Procès Sankara : Responsable de la sécurité des lieux du drame, Gilbert Diendéré plaide non coupable

La première journée d’audition du général Gilbert Diendéré dans le procès de l’assassinat de Thomas Sankara n’a pas véritablement contribué à l’avancée du débat ouvert depuis quelques semaines, l’accusé n’ayant rien voulu reconnaître des faits qui lui sont reprochés.

Le témoignage très attendu d’un des personnages-clés du dossier de l’assassinat du Président Thomas Sankara a commencé, ce mardi 9 novembre. En dehors de Blaise Compaoré et de Hyacinthe Kafando, le général Gilbert Diendéré fait figure de personnage central pouvant fournir des éléments importants sur le drame qui s’est joué dans les locaux du Conseil de l’entente, dans l’après-midi du jeudi 15 octobre 1987.

Mais comme beaucoup avant lui, Gilbert Diendéré ne sait rien, n’a été au courant de rien et a été surpris de l’attaque dont furent victimes le Président du Faso et 12 de ses compagnons, dans l’un des lieux présentés comme les plus sécurisés du pays et qui justement étaient sous sa responsabilité.

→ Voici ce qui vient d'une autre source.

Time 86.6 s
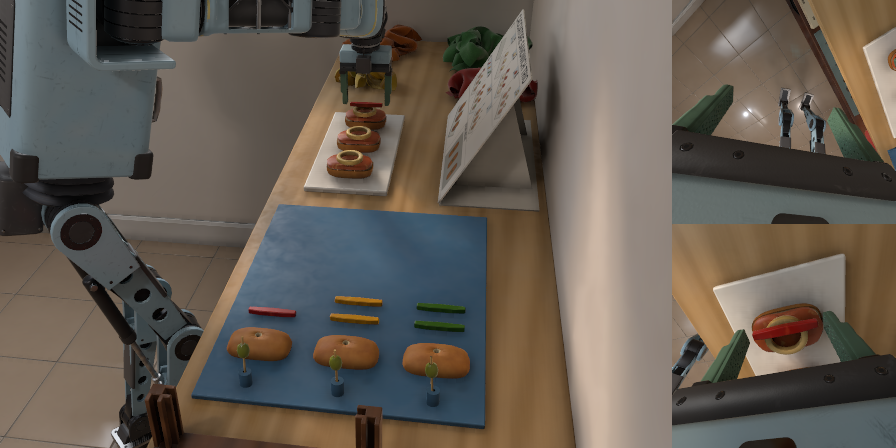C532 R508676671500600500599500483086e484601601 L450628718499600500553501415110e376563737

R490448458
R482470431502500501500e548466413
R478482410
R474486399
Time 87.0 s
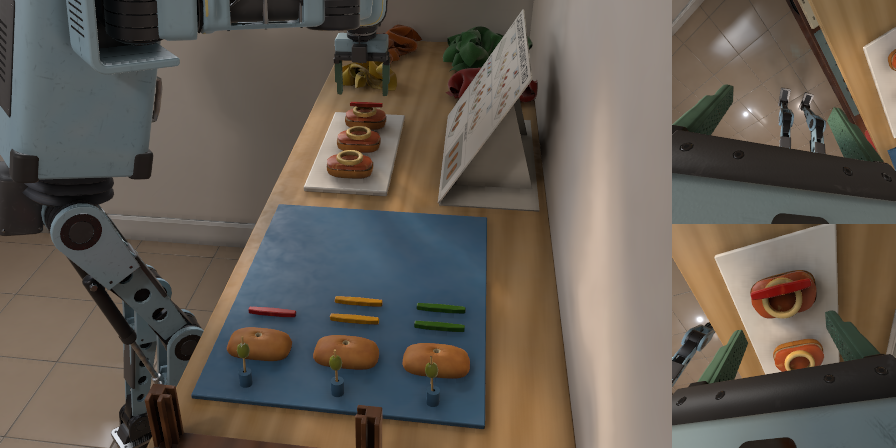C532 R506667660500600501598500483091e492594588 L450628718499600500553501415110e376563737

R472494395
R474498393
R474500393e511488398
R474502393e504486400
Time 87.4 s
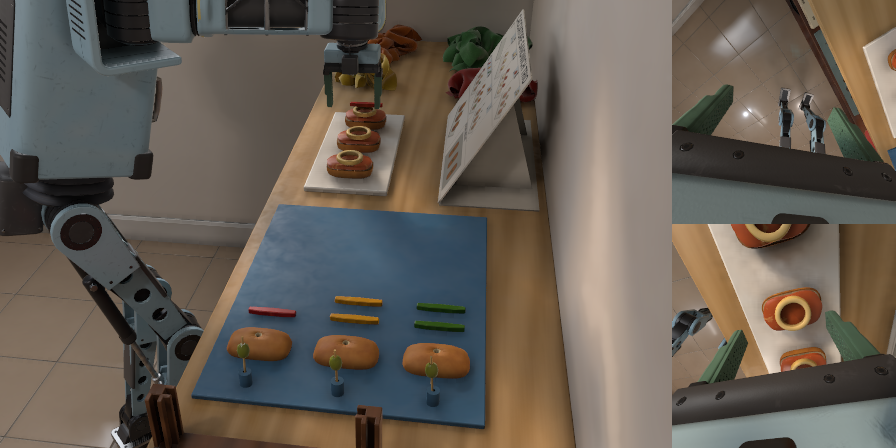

L’ex-chef d’état-major particulier de Blaise Compaoré rejette les quatre chefs d’accusation retenus contre lui, et qu’il partage d’ailleurs avec son ancien patron, à savoir : complicité d’assassinat, d’attentat à la sûreté de l’État, de recel de cadavres et de subornation de témoins. L’accusé a affirmé être au sport lorsqu’il a entendu les coups de feu et a dû se rendre au Conseil de l’entente pour s’enquérir de ce qui se passait. Sur place, il a pu identifier parmi les tireurs Arzouma Ouédraogo alias Otis et Nabié N’Soni.

«J’ai vu les corps. J’ai reconnu Sankara de loin dans sa tenue de sport. J’ai dit : “Qu’est-ce que vous avez fait comme ça ?” Ils m’ont dit que le Président Sankara voulait arrêter leur chef (Blaise Compaoré, ndlr), donc eux, ils l’ont devancé», a narré Diendéré à la barre.

«J’ai demandé si leur chef était au courant de ce qui s’est passé. Ils disent qu’ils s’en foutent, et je me suis retourné pour appeler le commandant Lingani pour rendre compte de ce que j’ai vu et entendu », a poursuivi Gilbert Diendéré. À la question de savoir comment ont été gérés les cadavres des 13 hommes tués, Gilbert Diendéré affirme n’y avoir pas été associé. «C’est le régisseur de la MACO (Maison d’arrêt et de correction de Ouagadougou), Tapsoba Karim, qui est venu avec les prisonniers pour récupérer les corps.

C’est lui que le commandant Lingani aurait appelé pour le faire. Mais je n’ai pas été informé ni de l’enlèvement ni de l’enterrement. C’est le matin que Karim est revenu avec la liste de ceux qu’il a enterrés là-bas».

Gilbert Diendéré a également cité Hyacinthe Kafando parmi les donneurs d’ordre dans les événements du 15 octobre, tout en précisant que le chef de la sécurité de Blaise Compaoré a réussi à fuir grâce à l’appui de l’ancien Premier ministre de la transition, Yacouba Isaac Zida. En somme, était à la barre, ce mardi 9 novembre, un responsable de la sécurité du Conseil de l’entente, qui ne contrôlait visiblement rien, qui a été pris de court comme n’importe quel quidam et qui, même après le drame, n’a pu interpeller la moindre personne parmi les assassins.

Comme justificatif de son inaction, Gilbert Diendéré déclare : «Est-ce que je peux aller dire à ces gens-là “Messieurs les assaillants, vous êtes en état d’arrestation. Vous avez droit à des avocats” ? Dans cette situation, je ne savais pas qui était qui. Le moindre faux pas pouvait faire que je sois la quatorzième victime. Et j’allais avoir mes avocats de ce côté», s’est-il justifié, en désignant du regard le banc des avocats de la partie civile.

Puis, il ajoute : «Si je pouvais les arrêter, est-ce que vous pensez que des gens qui ont abattu le Président du Faso et douze autres personnes allaient se laisser faire ? Ils allaient résister. Il y aurait eu des coups de feu et plusieurs morts. Et je ne serais pas là pour répondre de treize morts, mais de cinquante morts».

Il faut préciser que ce mardi, la tension était palpable au tribunal au point où le président a dû suspendre l’audience pour quelques minutes, avant qu’elle ne reprenne, à 14 heures.

Les travaux ont finalement été arrêtés aux environs de 16 heures et se poursuivront ce mercredi, avec le même accusé à la barre.